Lectra fait face à des turbulences

Pour la première fois depuis 12 trimestres, comme le précise son PDG Daniel Harari, le groupe Lectra, jusque-là en croissance continue, subit un petit ralentissement dû à la crise protectionniste qui touche le marché automobile.
Daniel Harari

Après trois années de croissance continue sans la moindre anicroche, le groupe Lectra, à Cestas (Gironde) et Paris, coté en Bourse, leader mondial sur le marché de la découpe de matériaux souples (à lame ou à laser) pour les marchés de la mode, de l'habillement et de l'ameublement, entre dans une zone de turbulence. L'effet de parité monétaire euro-dollar, qui provoque une baisse apparente du chiffre d'affaires, de 69,5 M€ au 1er trimestre 2017 à 67,2 M€ au 1er trimestre 2018, et du résultat opérationnel (de 9,4 M€ à 7,2 M€) est toutefois un non sujet pour le PDG de Lectra, Daniel Harari.

"Cet effet de parité monétaire était anticipé.
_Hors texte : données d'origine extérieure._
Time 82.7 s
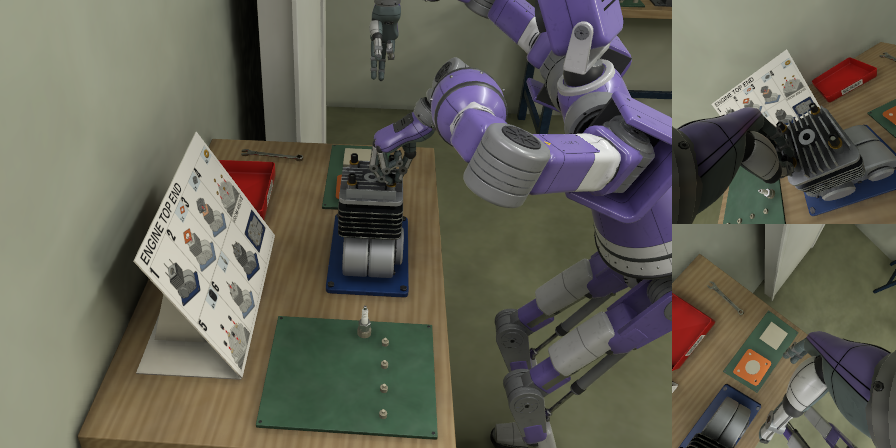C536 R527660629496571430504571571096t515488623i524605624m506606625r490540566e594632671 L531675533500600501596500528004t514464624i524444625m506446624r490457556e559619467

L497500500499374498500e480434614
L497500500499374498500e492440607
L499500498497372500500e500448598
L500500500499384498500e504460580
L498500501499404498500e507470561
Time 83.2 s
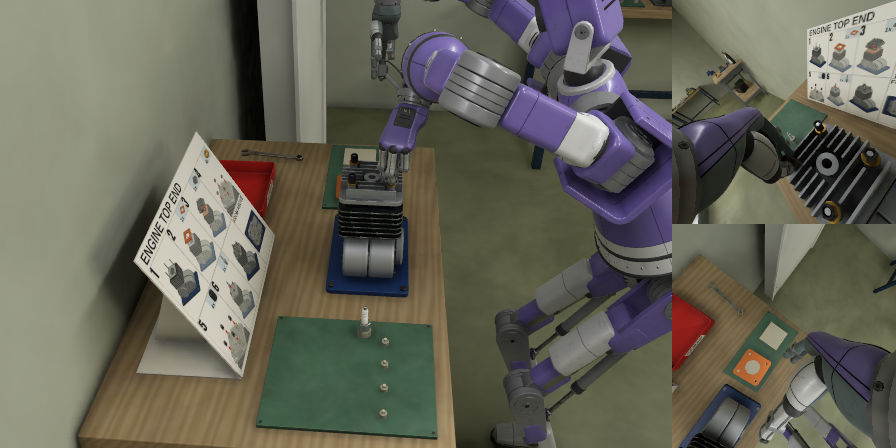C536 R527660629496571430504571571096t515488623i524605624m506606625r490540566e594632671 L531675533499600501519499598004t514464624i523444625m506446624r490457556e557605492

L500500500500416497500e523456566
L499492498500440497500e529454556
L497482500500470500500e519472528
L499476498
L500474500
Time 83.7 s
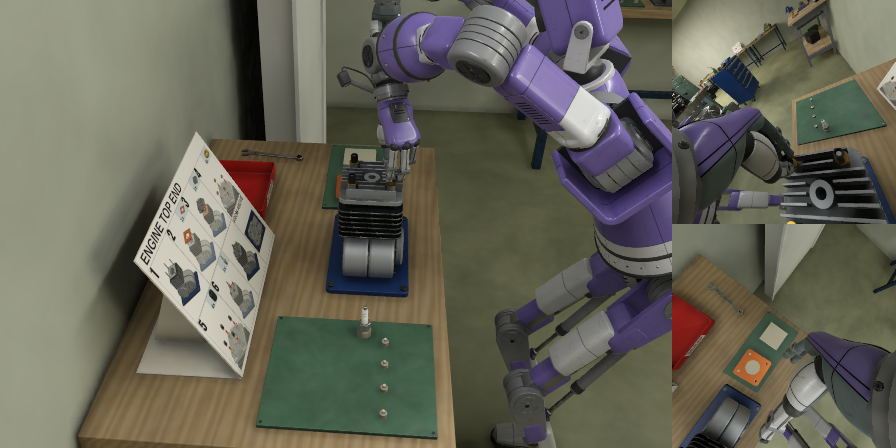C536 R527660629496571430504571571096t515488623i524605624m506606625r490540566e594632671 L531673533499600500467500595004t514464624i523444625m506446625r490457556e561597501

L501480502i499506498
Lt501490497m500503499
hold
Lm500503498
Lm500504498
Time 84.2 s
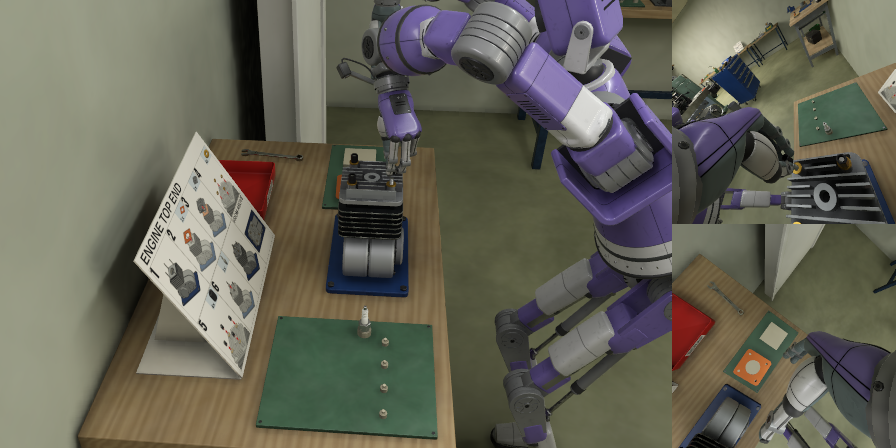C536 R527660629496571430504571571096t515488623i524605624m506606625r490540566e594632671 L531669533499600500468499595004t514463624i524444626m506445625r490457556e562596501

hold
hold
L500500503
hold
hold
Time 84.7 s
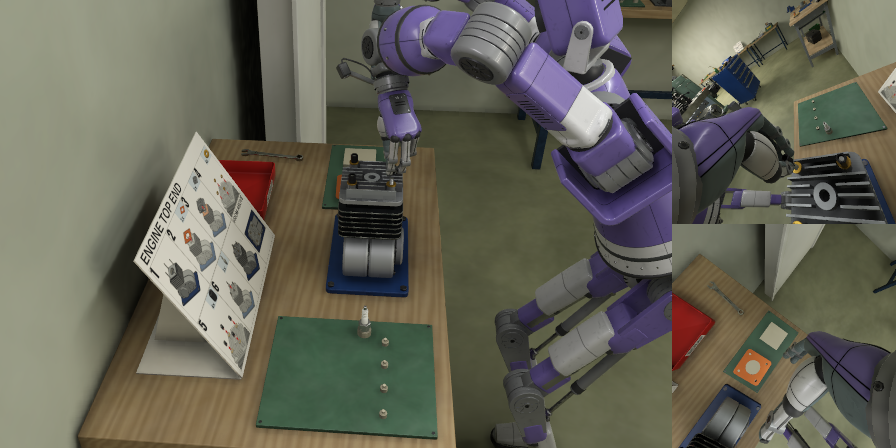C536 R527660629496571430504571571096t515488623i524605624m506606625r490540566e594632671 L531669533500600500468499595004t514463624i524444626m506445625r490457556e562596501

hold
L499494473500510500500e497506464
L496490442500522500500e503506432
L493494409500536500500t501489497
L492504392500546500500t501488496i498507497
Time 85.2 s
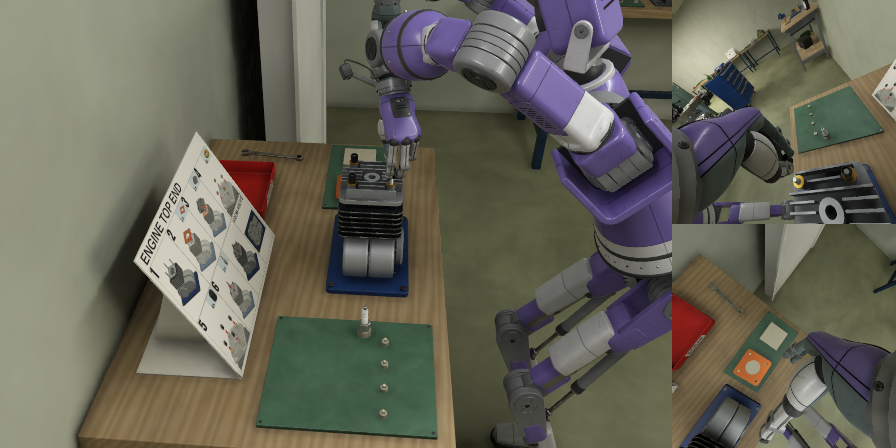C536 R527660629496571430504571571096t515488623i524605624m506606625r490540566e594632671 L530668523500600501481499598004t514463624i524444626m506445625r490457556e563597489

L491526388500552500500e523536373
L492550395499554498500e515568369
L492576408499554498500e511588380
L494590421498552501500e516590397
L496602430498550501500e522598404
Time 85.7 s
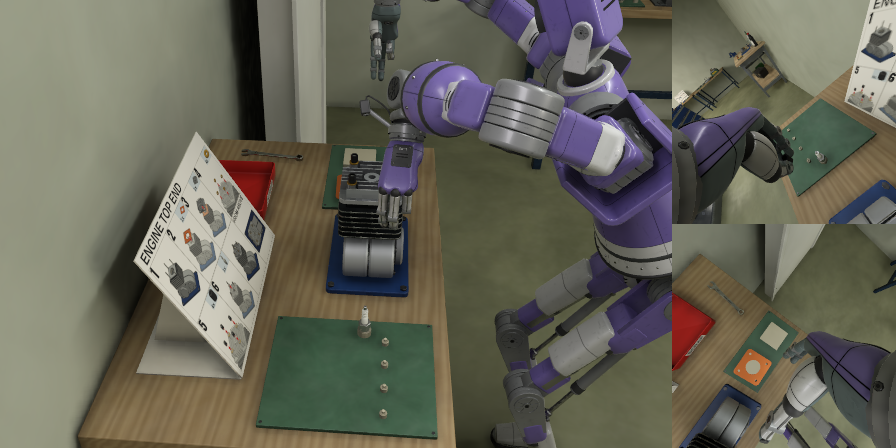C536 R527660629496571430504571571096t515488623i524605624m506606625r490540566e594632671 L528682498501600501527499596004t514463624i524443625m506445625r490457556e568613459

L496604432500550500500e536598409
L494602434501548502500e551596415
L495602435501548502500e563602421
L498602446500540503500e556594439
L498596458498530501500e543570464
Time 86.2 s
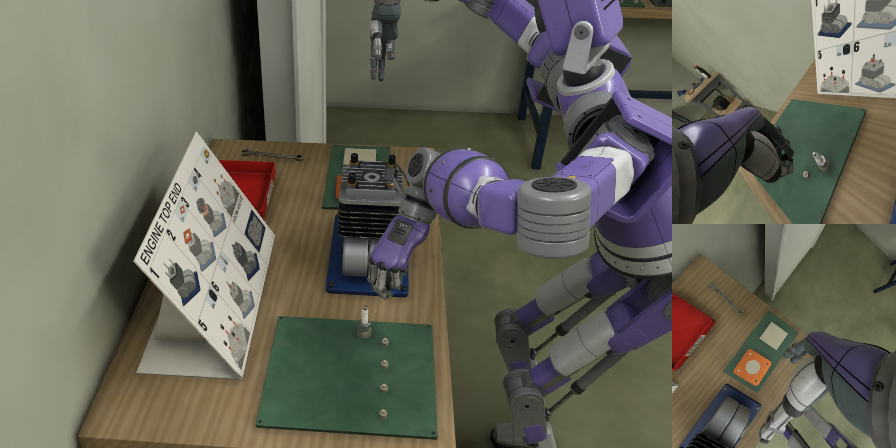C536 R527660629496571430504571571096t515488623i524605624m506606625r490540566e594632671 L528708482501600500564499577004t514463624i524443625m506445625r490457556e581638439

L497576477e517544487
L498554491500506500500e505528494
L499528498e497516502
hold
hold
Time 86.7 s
Nous l'avions annoncé sur l'année 2018. Mais il se trouve qu'au 1er trimestre 2017 l'euro a été historiquement bas par rapport au dollar. 1,03 dollar pour 1 euro : on n'avait pas vu ça depuis 2003 ! A données comparables, avec les chiffres 2018 traduits aux cours de change 2017, notre chiffre d'affaires est en hausse de +3 % et notre résultat opérationnel de +5 %" recadre Daniel Harari.

L'automobile dans la nasse protectionniste

Le vrai sujet de surprise, qui a eu un effet limité mais réel sur l'activité du groupe, découle de la politique douanière à vocation isolationniste menée aux Etats-Unis par Donald Trump. L'annonce début mars de sa stratégie agressive sur les importations d'acier aux Etats-Unis a brutalement activé les foyers de tension qui couvaient depuis des mois, en particulier dans le marché automobile.

"Le vrai chiffre, c'est que nos commandes de nouveaux systèmes de découpe sont en recul de 7 %, à 28,2 M€, par rapport au premier trimestre 2017. Cette baisse vient du fort recul, de -54 % sur un an, du marché automobile. Les acomptes sur les commandes, qui devaient nous être payés au 10 avril, ne l'ont pas été. Le plus impressionnant c'est que la plupart du temps les responsables opérationnels ont validé des commandes, qui n'ont pas été suivies d'effet sur décision des dirigeants des entreprises clientes" décrypte Daniel Harari.

Suite à l'annonce par Donald Trump des mesures de rétorsions douanières sur les prix de l'acier, la République populaire de Chine, qui ne boycottait jusque-là que les produits manufacturés sud-coréens, et en particulier les voitures, a élargi son champ d'action.

Une solide structure financière

"La Chine boycotte désormais les voitures américaines. Comme ce sont des joint-venture (coentreprises) sino-américaines qui les importent, tout s'est arrêté d'un coup. Pareil aux Etats-Unis où les groupes américains propriétaires d'usines au Mexique n'osent plus investir dans ce pays, par peur de représailles. Et ça fonctionne aussi du côté mexicain, où plus personne ne bouge et où nous avons fait notre plus mauvais résultat, avec 10 % du chiffre d'affaires visé. C'est d'autant plus frappant que nous travaillons avec les meilleures entreprises et que nos commerciaux étaient sûrs de leurs ventes, tout comme les acheteurs de nos clients automobiles étaient sûrs qu'ils allaient acheter !" rembobine le PDG de Lectra.

L'à-coup provoqué par la chute du marché automobile provoque un ralentissement sans entamer pour autant la structure du groupe, dont la solidité financière tutoie des sommets. Lectra, qui n'a plus de dette financière, affiche ainsi 156,7 M€ de fonds propres, et après le décaissement de 7,1 M€ pour l'acquisition de la startup italienne Kubix Lab, la trésorerie du groupe était de 93,6 M€. Si le résultat net trimestriel recule de 17 % il reste tout à fait positif, à 5,4 M€. Tandis que le chiffre d'affaires récurrent augmente de +6 %, à 38,3 M€. Par ailleurs, et malgré la contre-performance du marché automobile, le groupe a réalisé des ventes en forte hausse dans la mode (+31 %) et l'ameublement (+61 %).